Traduction: “Quand la loi de la jungle remplace les lois et les décisions d’un État, voilà ce qu’il arrive. Notre État se doit de se positionner face à ces dérives”.

Traduction: “Cette horrible agression ne vous fait-elle pas penser aux actions de Daech ?!”

Des scènes devenues récurrentes à chaque ramadan

Cette scène n’est pas sans rappeler d’autres agressions ayant eu lieu en période de ramadan. Ces dernières années, les épisodes de justice populaire se sont multipliés dans le royaume.

À Fès, dans la soirée du 29 juin 2015, la vidéo d’une foule déchaînée agressant un homosexuel avait aussi provoqué beaucoup de réactions. On y voyait un jeune homme qui tentait de s’enfuir en prenant un taxi, mais le véhicule était vite encerclé par cette foule en colère.

Vidéo de l'agression de Fès, le 19 juin 2015.

Un an plus tard, à Rabat, un jeune diabétique a été tabassé pour avoir consommé de l’eau en public pendant le ramadan. En 2017, une jeune Tangéroise a été poursuivie dans la rue par une foule d’hommes jugeant sa tenue “trop serrée”.

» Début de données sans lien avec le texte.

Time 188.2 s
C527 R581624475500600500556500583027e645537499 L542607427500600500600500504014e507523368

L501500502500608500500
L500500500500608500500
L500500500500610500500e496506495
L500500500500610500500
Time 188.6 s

Vidéo de l'agression de la jeune fille à Tanger, le 31 juillet 2017.

Betty Lachgar, porte-parole du Mouvement Alternatif pour les Libertés Individuelles (MALI) qui milite pour les droits des minorités et pour le respect des libertés individuelles au Maroc, déplore la multiplication de ces actes de violence.

 

“Il faut changer les lois pour faire évoluer les mentalités."

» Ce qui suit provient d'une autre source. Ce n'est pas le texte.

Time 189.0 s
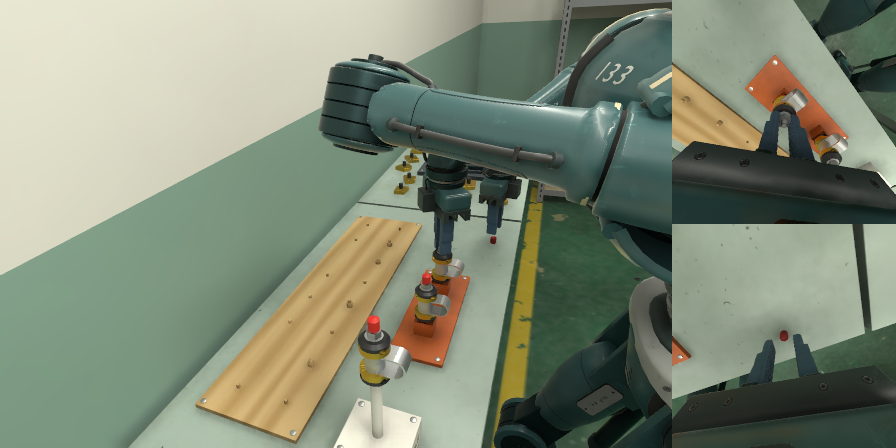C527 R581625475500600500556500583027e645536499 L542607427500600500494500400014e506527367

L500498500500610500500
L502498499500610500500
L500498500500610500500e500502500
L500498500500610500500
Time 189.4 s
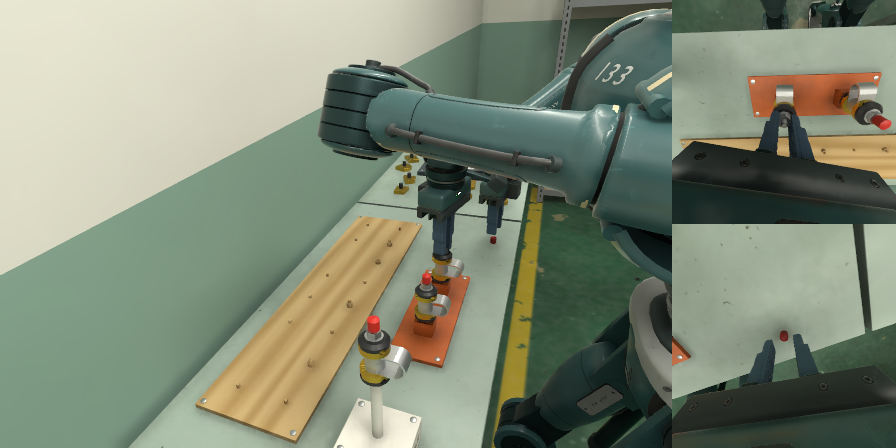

Dans le cas des précédentes agressions, il s’agissait de mouvements spontanés venant de passants à visages découverts, qui décidaient, sur le moment, de s’en prendre à d’autres personnes. Avec cette vidéo, nous assistons à une scène de lynchage avec des assaillants armés de battes, cagoulés. Par ailleurs, c’est un membre du groupe qui filme toute la scène. Ils semblent donc ressentir une certaine fierté à jouer le rôle de brigade des mœurs. En diffusant leur vidéo sur les réseaux sociaux, ils font en fait de l’autopromotion”.

Pour la militante, l’ampleur de ce nouvel épisode est notamment liée à l’existence de deux articles issus du code pénal marocain. L’article 222, qui expose les musulmans qui n’observent pas le jeûne à une peine allant d’un à six mois de prison. Et le numéro 490 interdisant toute relation sexuelle avant le mariage.

 

Dans le cas de cette vidéo, c’est la double-peine pour les deux personnes agressées. Les assaillants accusent les victimes à la fois de ne pas respecter le jeûne et d’avoir eu des relations sexuelles hors mariage. C’est très dangereux que des groupes usent de la loi pour faire leur propre justice. Cela signifie que tant que ces lois liberticides existeront, ces pratiques survivront. Pour espérer un changement des mentalités, il faut abroger ces lois.”